Ein Duo schickt sich an, Dortmunds Zentrale neu zu besetzen. Borussia Mönchengladbachs Trainer Marco Rose bietet sich wohl eine letzte Chance, während Schalke auf den Reformer Ralf Rangnick hofft - mit allen Risiken und Nebenwirkungen. Fünf Thesen zum 25. Spieltag der Bundesliga.
BVB: Bellingham und Dahoud überholen Delaney und Witsel
Vor drei Jahren wollte Borussia Dortmund Körperlichkeit und Mentalität einkaufen für sein defensives Mittelfeld, nach einer völlig verkorksten Saison hatten Sportchef Michael Zorc und sein Team erhebliche Defizite in diesem Bereich ausgemacht. Also holte der BVB Thomas Delaney aus Bremen und Axel Witsel aus der chinesischen Liga.

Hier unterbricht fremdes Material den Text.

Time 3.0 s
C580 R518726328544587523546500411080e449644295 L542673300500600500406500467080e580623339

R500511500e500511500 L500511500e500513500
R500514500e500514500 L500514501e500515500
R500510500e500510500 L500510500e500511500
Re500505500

Beides ausgewiesene Mentalitätsspieler, die auch mal hinlangen können und der Mannschaft so etwas wie ein neues Rückgrat geben sollten.
Witsel wurde schnell zu einem neuen Anführer, der ruhigere Delaney sein Adjutant. Noch in dieser Saison könnte sich aber ein Machtwechsel auf der Dortmunder Doppel-Sechs ankündigen. Witsel hatte bis zu seiner schweren Verletzung ganz schön zu kämpfen, wollte einfach nicht so recht in Form kommen. Nun steht in den Sternen, ob und wie der Belgier wieder zurückkommen wird. Delaney ist immer noch ein wichtiger Spieler für den BVB, der Däne bekommt aber auch mächtig Druck von Jude Bellingham und Mo Dahoud.
Der hat sich die Position von Witsel quasi gekrallt und zeigt seit Wochen starke Leistungen. Bellingham legte gegen Sevilla ein unglaubliches Spiel hin und überzeugte auch beim 2:0 gegen die Hertha (Die Highlights im Video). Der Engländer deutet derzeit an, wie wichtig er in den kommenden Jahren noch werden kann. Bellingham ist ja immer noch erst 17 Jahre jung, auch Dahoud mit seinen 25 Jahren ist im Vergleich zu den Routiniers Delaney (29) und Witsel (32) die Zukunft des BVB.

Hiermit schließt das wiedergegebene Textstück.